Aphids are also sensitive to heat. If they are placed in a darkened tube and put near a stove, they crawl away from the warmer end; but if they are acted upon by the light at the same time, they will be more strongly attracted by the light than repulsed by the heat. We thus see that there are at least three external agents that determine the movements of this animal, and its ordinary behavior is determined by a combination of these, or by that one that acts so strongly as to overpower the others.

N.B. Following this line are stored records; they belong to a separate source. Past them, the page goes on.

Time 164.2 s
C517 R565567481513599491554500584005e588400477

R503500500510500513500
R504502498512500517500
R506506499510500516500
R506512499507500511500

The swarming of the male and female ants is also largely directed by the influence of light. Loeb observed that when the direct sunlight fell full upon a nest in a wall the sexual forms emerged, and then flew away. Other nests in the ground were affected earlier in the day, because the sun reached them first. These ants, when tested, were found to respond to light in the same way as do the aphids. The wingless forms, or worker ants, do not show this response, and the winged forms soon lose their strong response to light after they have left the nest. Thus we see that the heliotropism is here connected with a certain stage in the development of the individual; and this is useful to the species, as it leads the winged queens and males to leave the nest, and form new colonies. Even the loss of response that takes place later may be looked upon as beneficial to the species, since the queens do not leave the nest after they have once established it.

It is familiar to every one that many of the night-flying insects are attracted to a lamplight, and since those that fly most rapidly may be actually carried into the flame before they can turn aside, it may seem that such a response is worse than useless to them. The result must be considered, however, in connection with other conditions of their life.